社会人になると、特にデスワークが多い仕事に多いのだが、
必ずぶち当たる壁、それが子泣き爺(こなきじじい)だ。

朝から晩までパソコンに向かい、
長い間無表情でいつだかぶりににらめっこ。
笑ったら負けで、あっぷっぷの状態で息も詰まりそうだ。
両手でキーボードと言われるものを同じ姿勢で叩き、
ときおり魔法の力で機械になってしまったネズミ、いやマウスを長時間操る。
キーボードといっても、
決して悠長に作曲活動をしている訳ではないので、悪しからず。

なんだか肩が重い、そう思った時にはもう子泣き爺は
あなたの肩に我が物顔で座っている。

パソコン社会のこのご時世、周りを見渡してほしい。
同じフロアのあの人にもこの人にも子泣き爺が座っているではないか。

いつも帰りが遅い先輩をみてみてほしい。
その子泣き爺の大きさたるや。
まるで先輩が子泣き爺にのっかってるほどまでに大きくなっている。

ひどい人には、肩だけではなく、
腰にも子泣き爺が無理な体勢で座っていたりする。
意外にバランスがよい子泣き爺。

隣の女子達の会話に耳をすませてみれば、
「今日は右の子泣き爺が重いかな。

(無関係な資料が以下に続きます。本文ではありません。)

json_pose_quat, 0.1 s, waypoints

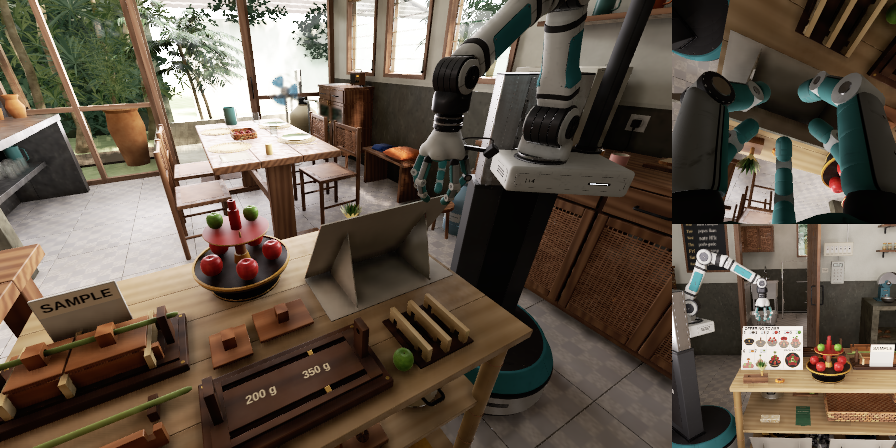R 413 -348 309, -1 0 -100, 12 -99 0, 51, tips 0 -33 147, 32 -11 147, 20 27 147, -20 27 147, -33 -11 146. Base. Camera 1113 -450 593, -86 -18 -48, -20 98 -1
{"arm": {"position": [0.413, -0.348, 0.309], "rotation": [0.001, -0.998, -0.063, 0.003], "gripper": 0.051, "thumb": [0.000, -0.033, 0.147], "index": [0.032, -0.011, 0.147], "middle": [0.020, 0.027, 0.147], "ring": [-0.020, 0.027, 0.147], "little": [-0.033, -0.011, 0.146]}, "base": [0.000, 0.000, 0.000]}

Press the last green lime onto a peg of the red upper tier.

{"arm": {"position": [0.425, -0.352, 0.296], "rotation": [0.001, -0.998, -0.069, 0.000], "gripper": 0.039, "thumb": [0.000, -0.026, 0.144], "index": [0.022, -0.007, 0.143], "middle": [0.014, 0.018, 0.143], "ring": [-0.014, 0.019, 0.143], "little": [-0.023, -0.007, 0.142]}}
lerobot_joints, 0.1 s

」
「かばんの持ち方も影響するみたいで、リュックにしたら、
子泣き爺が軽くなったわよ。」
キャッキャッという会話も聞こえてくるだろう。

仕事に没頭しすぎると、子泣き爺だけではなく、
砂かけ婆(すなかけばばあ)が出現し、容赦なく砂をかけてくるため、
目が充血したりすることもある。かなり悲惨である。

社会には、これ以外にもいろいろな試練やぬり壁が待ち構えている。
決して無理はせず、子泣き爺や砂かけ婆に目をつけられる前に、
職場を後にしてほしい。

なぜなら、そこは墓場と化す可能性もあるからだ。